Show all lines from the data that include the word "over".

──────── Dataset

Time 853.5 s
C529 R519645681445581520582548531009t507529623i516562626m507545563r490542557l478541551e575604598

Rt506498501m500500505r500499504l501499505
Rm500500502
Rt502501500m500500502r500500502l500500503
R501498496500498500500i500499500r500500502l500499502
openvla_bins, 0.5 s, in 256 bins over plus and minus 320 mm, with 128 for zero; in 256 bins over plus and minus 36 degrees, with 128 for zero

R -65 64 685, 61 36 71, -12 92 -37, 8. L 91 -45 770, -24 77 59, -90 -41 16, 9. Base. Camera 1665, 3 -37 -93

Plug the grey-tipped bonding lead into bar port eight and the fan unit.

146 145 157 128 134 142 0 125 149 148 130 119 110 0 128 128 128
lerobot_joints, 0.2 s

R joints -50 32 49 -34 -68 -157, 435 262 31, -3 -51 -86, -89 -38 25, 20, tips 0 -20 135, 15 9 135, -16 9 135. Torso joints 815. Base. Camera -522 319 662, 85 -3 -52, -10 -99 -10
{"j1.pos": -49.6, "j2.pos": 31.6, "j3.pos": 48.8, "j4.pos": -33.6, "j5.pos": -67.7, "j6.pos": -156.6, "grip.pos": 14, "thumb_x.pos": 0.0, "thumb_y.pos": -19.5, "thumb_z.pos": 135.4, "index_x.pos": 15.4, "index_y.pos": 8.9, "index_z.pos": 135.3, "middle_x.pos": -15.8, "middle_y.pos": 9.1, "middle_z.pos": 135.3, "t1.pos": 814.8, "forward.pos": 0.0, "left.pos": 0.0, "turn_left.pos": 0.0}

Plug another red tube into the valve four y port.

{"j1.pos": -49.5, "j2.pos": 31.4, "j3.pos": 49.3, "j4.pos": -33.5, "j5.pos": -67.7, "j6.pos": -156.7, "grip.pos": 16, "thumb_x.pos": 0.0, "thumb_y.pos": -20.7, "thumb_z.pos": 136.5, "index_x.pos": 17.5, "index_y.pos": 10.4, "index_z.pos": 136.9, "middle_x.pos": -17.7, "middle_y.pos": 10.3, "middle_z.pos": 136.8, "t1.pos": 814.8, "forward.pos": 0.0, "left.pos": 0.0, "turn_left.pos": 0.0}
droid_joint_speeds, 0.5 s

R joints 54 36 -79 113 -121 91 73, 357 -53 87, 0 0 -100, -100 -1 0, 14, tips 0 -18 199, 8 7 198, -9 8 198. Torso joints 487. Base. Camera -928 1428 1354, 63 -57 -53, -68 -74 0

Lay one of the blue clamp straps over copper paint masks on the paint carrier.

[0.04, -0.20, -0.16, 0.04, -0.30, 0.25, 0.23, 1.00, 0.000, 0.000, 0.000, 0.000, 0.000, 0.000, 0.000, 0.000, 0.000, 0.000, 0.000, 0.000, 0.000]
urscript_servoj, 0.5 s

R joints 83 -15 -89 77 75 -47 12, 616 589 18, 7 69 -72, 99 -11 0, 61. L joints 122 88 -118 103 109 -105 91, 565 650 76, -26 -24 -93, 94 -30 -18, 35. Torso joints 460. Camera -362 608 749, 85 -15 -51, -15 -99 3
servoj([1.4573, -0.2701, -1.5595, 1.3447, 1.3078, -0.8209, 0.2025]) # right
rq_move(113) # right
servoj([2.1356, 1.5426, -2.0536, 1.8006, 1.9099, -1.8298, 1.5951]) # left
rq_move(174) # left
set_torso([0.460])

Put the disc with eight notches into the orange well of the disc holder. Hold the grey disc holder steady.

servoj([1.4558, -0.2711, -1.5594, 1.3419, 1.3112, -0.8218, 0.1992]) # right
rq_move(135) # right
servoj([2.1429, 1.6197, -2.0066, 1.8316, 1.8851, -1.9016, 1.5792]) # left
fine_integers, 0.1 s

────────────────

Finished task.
openvla_bins, 0.5 s, in 256 bins over plus and minus 320 mm, with 128 for zero; in 256 bins over plus and minus 36 degrees, with 128 for zero
Lay one of the blue clamp straps over copper paint masks on the paint carrier.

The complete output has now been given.